Does the description disclose side effects, auth requirements, rate limits, or destructive behavior?

With no annotations provided, the description carries the full burden of behavioral disclosure. It effectively conveys that this is a destructive action ('forcefully terminate') and requires caution, which is crucial for a mutation tool. However, it misses details like permission requirements, system impact, or error handling, leaving some behavioral aspects unclear.

Agents need to know what a tool does to the world before calling it. Descriptions should go beyond structured annotations to explain consequences.

Conciseness5/5

Is the description appropriately sized, front-loaded, and free of redundancy?

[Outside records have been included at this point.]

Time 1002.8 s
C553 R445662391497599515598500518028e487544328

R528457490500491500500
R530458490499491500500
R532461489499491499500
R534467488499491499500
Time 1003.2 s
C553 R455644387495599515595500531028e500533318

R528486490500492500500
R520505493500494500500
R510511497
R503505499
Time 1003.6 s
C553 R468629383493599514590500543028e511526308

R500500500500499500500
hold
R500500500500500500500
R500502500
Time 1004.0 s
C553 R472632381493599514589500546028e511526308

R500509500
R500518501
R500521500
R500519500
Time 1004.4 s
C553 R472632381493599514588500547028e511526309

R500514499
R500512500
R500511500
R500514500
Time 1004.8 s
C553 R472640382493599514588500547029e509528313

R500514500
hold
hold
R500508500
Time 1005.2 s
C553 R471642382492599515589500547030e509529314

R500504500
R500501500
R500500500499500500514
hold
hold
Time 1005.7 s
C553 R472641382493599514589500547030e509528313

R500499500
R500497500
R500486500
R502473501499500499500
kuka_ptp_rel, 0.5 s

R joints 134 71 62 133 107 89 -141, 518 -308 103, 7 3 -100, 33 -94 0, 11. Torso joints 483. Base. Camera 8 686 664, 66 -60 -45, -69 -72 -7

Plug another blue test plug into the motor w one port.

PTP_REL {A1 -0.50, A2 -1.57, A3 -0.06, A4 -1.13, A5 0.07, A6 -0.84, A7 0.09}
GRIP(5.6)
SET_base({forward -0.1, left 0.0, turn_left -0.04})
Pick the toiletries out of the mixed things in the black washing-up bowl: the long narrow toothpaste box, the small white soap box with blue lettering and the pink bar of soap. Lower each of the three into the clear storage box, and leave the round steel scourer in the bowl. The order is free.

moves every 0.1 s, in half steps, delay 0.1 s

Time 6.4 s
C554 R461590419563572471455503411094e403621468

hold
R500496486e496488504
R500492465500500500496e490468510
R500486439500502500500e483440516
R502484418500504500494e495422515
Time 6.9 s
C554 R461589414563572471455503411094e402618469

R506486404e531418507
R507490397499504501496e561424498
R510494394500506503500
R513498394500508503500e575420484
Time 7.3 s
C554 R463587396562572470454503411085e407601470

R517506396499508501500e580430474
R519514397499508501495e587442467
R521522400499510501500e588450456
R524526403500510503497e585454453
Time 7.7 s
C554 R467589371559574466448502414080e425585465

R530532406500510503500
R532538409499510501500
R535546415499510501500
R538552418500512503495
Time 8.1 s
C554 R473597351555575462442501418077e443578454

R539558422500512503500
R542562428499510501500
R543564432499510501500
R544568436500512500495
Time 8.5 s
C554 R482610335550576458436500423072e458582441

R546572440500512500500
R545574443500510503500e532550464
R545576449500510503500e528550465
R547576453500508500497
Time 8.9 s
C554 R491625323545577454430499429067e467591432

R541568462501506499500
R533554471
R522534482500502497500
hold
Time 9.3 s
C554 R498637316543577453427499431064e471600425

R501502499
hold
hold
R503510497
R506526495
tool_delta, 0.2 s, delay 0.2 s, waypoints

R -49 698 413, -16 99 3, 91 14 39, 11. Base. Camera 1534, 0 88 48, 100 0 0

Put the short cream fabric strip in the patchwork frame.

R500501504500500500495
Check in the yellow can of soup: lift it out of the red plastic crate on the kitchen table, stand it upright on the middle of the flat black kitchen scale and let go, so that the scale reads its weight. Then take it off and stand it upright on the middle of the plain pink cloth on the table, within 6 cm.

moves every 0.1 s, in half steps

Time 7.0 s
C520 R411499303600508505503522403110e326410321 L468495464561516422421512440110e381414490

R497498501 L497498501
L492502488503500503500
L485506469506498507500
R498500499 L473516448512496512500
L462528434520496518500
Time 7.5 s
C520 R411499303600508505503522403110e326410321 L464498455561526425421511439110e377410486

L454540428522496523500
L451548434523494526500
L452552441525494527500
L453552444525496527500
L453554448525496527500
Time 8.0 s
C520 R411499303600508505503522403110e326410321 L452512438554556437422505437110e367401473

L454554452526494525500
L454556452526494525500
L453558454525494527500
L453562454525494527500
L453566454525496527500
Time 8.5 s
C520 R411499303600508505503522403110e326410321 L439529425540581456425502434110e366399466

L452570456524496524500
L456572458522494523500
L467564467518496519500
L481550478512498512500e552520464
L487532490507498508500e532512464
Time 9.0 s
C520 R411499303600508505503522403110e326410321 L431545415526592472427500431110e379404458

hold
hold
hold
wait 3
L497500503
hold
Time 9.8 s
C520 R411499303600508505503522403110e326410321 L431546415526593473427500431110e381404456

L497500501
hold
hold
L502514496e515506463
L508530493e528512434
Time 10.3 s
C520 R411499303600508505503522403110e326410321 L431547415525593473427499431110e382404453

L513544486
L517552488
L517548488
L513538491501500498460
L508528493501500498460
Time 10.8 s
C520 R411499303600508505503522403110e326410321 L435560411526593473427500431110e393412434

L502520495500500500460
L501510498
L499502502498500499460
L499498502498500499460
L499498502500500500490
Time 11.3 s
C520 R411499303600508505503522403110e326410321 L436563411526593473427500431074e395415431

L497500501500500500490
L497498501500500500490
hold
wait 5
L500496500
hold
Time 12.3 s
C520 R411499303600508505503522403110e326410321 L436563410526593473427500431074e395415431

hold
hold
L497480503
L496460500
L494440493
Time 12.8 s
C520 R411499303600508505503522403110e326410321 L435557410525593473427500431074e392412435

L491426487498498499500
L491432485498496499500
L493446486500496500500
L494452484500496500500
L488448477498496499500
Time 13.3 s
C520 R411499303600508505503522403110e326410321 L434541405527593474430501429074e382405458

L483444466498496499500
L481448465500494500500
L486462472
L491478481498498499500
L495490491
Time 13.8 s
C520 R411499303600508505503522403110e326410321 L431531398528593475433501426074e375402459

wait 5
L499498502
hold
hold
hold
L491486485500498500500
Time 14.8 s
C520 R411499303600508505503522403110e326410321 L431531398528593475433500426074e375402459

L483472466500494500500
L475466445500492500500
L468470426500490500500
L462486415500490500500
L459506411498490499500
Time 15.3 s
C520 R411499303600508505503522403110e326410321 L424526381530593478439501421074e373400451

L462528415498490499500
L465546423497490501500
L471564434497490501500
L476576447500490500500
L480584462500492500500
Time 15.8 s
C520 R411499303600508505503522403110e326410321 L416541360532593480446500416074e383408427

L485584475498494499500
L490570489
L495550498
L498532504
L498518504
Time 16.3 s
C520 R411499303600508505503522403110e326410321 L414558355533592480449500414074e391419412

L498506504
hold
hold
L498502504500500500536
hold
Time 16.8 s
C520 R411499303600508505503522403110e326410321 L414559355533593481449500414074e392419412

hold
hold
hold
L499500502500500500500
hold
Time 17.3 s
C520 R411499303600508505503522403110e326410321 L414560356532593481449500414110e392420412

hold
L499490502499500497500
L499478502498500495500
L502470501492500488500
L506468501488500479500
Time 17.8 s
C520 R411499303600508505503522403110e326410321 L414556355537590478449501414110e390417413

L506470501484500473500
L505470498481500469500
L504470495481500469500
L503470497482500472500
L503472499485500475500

The description is appropriately sized with two sentences that are front-loaded: the first states the purpose, and the second adds crucial caution. Every sentence earns its place by providing essential information without waste, making it efficient and well-structured.

Shorter descriptions cost fewer tokens and are easier for agents to parse. Every sentence should earn its place.

Completeness3/5

Given the tool's complexity, does the description cover enough for an agent to succeed on first attempt?

Given the tool's complexity (destructive mutation), lack of annotations, no output schema, and low schema coverage, the description is somewhat complete but has gaps. It covers the core action and caution, but misses details like return values, error cases, or prerequisites, making it adequate but not fully comprehensive for safe use.

Complex tools with many parameters or behaviors need more documentation. Simple tools need less. This dimension scales expectations accordingly.

Parameters3/5

Does the description clarify parameter syntax, constraints, interactions, or defaults beyond what the schema provides?

The schema description coverage is 0%, with 1 parameter (pid) undocumented in the schema. The description adds meaning by specifying that the pid is used to identify the process to terminate, which clarifies the parameter's role. However, it doesn't provide format details (e.g., integer type, valid ranges), so it partially compensates but not fully.

Input schemas describe structure but not intent. Descriptions should explain non-obvious parameter relationships and valid value ranges.

Purpose5/5

Does the description clearly state what the tool does and how it differs from similar tools?

The description clearly states the specific action ('terminate'), target resource ('a running process'), and method ('by PID'), making the purpose explicit. It distinguishes this tool from siblings like 'force_terminate' by specifying the PID-based approach, though the distinction could be more explicit.

Agents choose between tools based on descriptions. A clear purpose with a specific verb and resource helps agents select the right tool.

Usage Guidelines4/5

Does the description explain when to use this tool, when not to, or what alternatives exist?

The description provides clear context with 'Use with caution as this will forcefully terminate the specified process,' indicating when to be careful. However, it lacks explicit guidance on when to use this versus alternatives like 'force_terminate' or other process-related tools, which would improve the score.

Agents often have multiple tools that could apply. Explicit usage guidance like "use X instead of Y when Z" prevents misuse.